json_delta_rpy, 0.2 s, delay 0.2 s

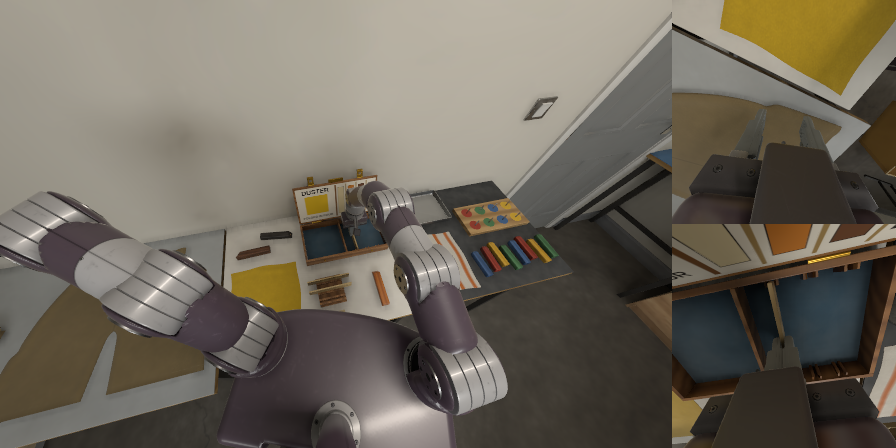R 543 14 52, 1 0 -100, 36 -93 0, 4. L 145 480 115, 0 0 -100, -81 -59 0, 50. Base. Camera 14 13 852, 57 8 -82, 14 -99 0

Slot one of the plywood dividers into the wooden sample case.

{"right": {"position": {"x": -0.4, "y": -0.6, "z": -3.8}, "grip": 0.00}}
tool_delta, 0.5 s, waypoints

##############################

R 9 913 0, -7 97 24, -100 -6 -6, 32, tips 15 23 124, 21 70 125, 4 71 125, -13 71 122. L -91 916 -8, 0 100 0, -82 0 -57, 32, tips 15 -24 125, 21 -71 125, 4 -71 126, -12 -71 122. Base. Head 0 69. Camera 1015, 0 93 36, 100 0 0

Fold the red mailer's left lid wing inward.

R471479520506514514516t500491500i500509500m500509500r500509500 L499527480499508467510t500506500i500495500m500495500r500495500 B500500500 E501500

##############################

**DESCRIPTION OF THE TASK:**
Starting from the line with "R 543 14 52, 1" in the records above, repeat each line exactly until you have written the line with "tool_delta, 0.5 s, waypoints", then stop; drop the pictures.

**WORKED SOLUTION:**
R 543 14 52, 1 0 -100, 36 -93 0, 4. L 145 480 115, 0 0 -100, -81 -59 0, 50. Base. Camera 14 13 852, 57 8 -82, 14 -99 0

Slot one of the plywood dividers into the wooden sample case.

{"right": {"position": {"x": -0.4, "y": -0.6, "z": -3.8}, "grip": 0.00}}
tool_delta, 0.5 s, waypoints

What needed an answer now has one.